Monday, March 10, 2008

March 6- Listening For

This week was supposed to be "Speaking for" but we switched it around.
Consider the way you listen. That is what experiences are based on- where you are listening from. Actions and words line up to what you are listening for.
"Imagine what the world would look like if you could create what you are listening for." We did an exercise with a partner. Heidi spoke of a current irritation. I thought of what terms Dr. R had used the week before. Then I decided to just listen to Heidi. I made a few guessses. Then I said she was listening for approval, and she thought that was it! Then I spoke of the morning news- gang violence in LA, violence in Israel and Palestine, and my frustration that the gangs didn't wake up to the reality of violence in other places and how petty theirs is. Heidi made some guesses, I pushed her a little, and she said "hope." Ah, yes. That was what I was listening for.
However, a day later I started thinking about this. Heidi and I were working backwards. We were identifying what we wanted to hear, but now what we were actually listening for. Actually, I was listening for despair, and so that's what I was hearing. She was listening for disapproval, and so that is what she was hearing. While what we identified was helpful for us, it wasn't really what we were listening for.

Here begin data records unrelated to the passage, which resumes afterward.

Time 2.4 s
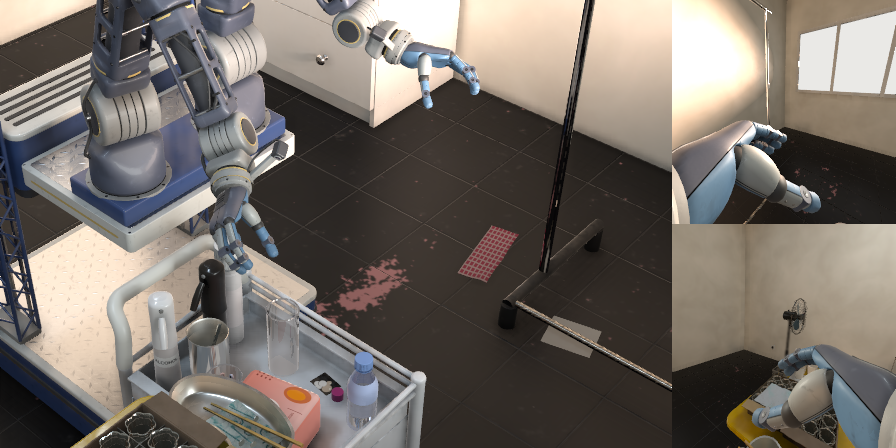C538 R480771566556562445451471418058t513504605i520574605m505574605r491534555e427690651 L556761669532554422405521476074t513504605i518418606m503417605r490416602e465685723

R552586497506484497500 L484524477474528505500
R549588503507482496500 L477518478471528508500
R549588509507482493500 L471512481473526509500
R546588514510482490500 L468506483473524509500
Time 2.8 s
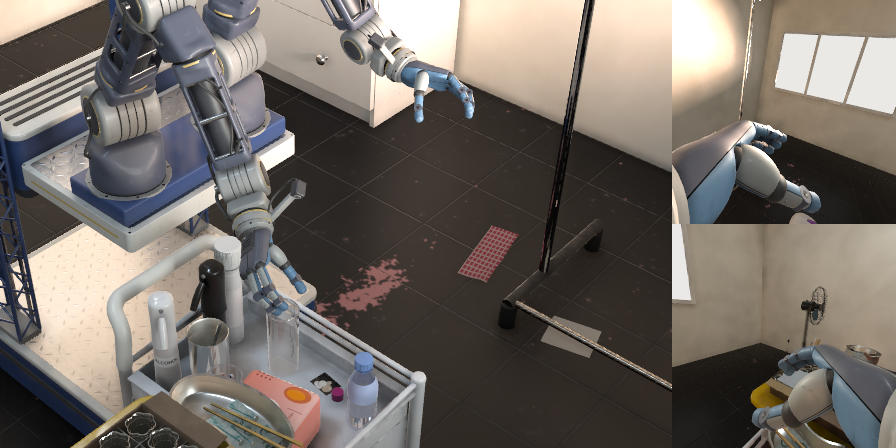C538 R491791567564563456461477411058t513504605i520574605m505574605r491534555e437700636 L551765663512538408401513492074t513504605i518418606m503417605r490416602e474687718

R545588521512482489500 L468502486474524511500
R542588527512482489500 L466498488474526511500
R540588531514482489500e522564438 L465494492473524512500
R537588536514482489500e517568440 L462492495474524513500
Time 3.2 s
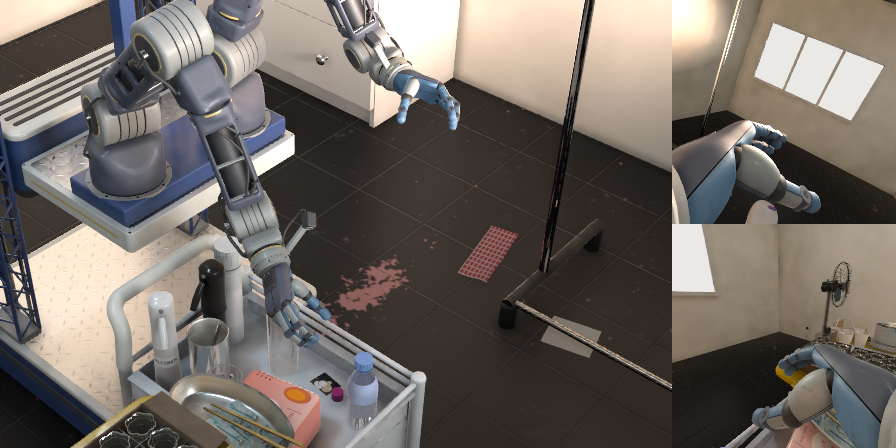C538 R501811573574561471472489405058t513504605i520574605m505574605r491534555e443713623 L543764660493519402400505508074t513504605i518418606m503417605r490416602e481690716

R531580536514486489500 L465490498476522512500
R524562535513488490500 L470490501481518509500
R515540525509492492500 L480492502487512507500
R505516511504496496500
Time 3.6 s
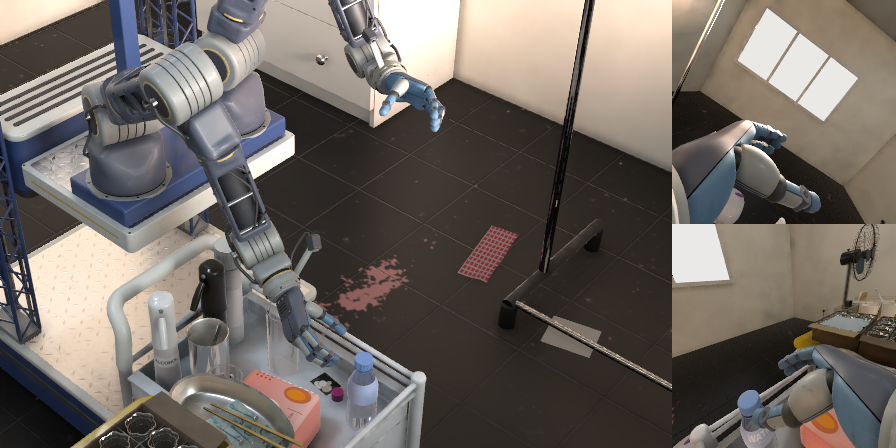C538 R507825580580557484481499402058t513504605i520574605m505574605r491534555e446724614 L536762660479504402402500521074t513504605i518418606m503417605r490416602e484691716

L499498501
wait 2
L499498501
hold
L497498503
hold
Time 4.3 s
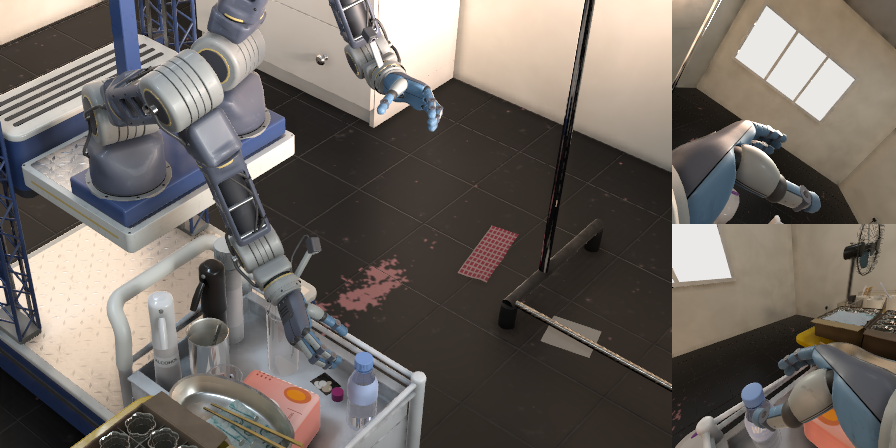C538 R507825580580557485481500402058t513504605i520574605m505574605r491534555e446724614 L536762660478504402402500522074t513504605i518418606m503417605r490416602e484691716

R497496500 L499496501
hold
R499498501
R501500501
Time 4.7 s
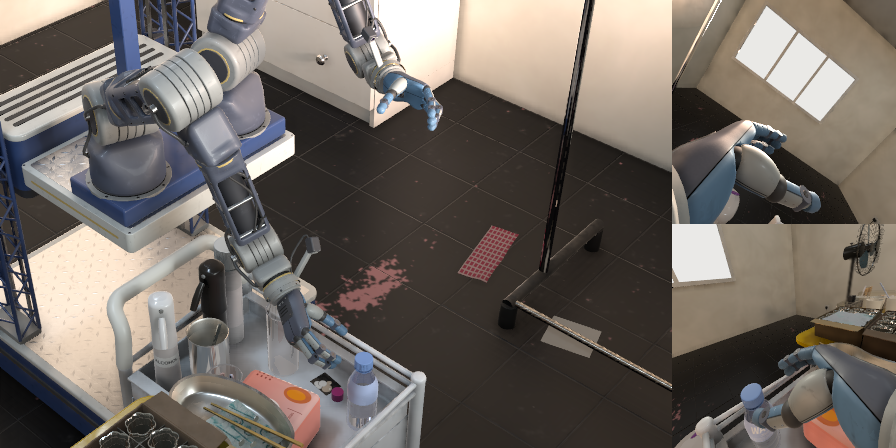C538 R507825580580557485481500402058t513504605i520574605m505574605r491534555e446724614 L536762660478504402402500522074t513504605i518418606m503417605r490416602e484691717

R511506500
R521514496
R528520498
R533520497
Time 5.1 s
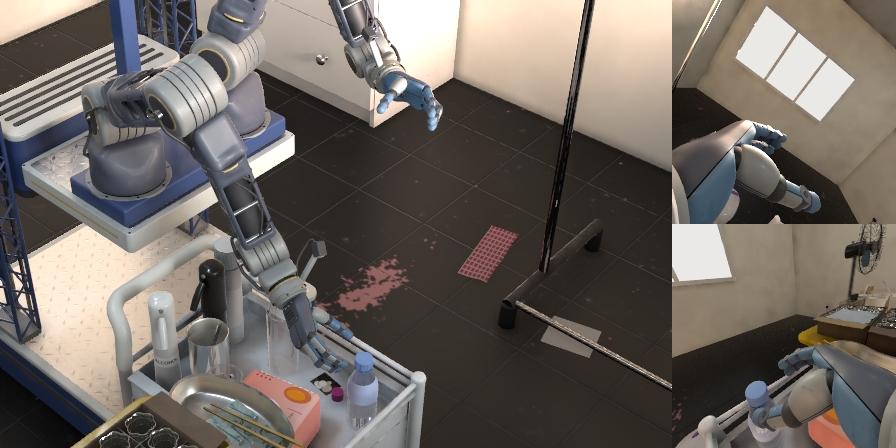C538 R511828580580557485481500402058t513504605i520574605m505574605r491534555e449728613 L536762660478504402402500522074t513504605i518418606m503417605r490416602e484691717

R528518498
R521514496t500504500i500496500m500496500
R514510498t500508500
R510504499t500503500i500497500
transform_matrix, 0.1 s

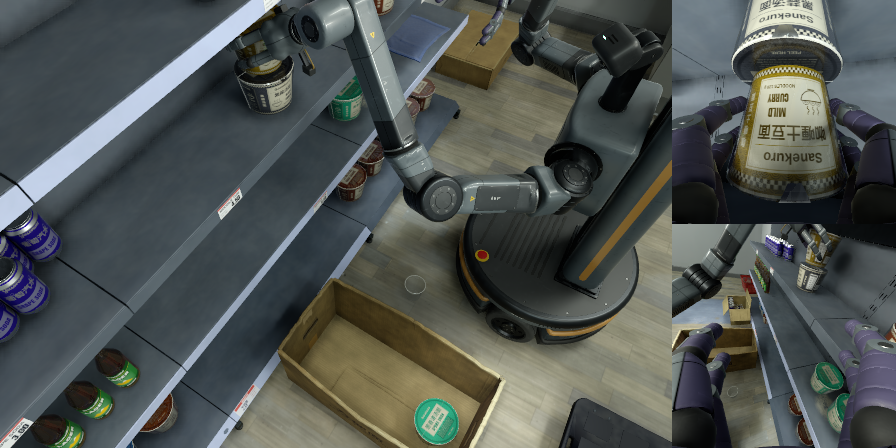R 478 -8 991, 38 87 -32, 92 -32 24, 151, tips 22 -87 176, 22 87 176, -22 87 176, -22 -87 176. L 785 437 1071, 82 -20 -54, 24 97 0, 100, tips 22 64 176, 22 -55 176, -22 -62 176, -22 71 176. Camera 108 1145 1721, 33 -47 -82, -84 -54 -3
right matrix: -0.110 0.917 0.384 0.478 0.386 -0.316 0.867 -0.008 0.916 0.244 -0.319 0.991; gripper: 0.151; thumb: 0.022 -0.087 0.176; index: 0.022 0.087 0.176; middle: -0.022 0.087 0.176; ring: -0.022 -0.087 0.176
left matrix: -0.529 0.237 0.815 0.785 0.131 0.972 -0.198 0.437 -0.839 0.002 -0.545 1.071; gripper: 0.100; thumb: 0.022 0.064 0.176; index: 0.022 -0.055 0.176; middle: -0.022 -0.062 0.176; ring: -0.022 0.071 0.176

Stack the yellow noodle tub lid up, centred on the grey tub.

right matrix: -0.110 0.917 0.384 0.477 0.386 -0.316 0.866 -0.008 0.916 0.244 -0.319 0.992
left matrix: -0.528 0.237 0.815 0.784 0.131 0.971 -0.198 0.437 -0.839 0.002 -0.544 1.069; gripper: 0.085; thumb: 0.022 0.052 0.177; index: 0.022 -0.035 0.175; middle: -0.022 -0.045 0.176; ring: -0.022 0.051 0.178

One term that kept coming up was "Where are you listening from." But I don't think that was the point. I think the point is really to think about what you are hearing from the other. That is what you are listening for. If you want to change what you are hearing, change what you are listening for.
What's interesting about all of what we're learning is that I've been doing some of this at work in the past year.
"I create what I look for." This is why my students don't really make me angry with rude personal quesitons. I'm listening for learning- not disprespect. However, there are definitely some things I take as disrespect, and they may not mean it that way- speaking over other students, interupting, being noisy during tests, etc.
This makes me think about what I'm listening for with my children and my husband. Why does Leila frustrate me sometimes?
What am I listening for in my photography?
"Live your life as a speech act of creation. You say what is SO."
Dr. R. talked for a bit about paired opposites. There is no slave without a master, no maid without a mistress.
How come when people get married, then, the man stays a man and the woman becomes a wife?as in "I now pronounce you man and wife." What does that say about her position as subject? Or does it perhaps mean that he now becomes a man, but he wasn't before?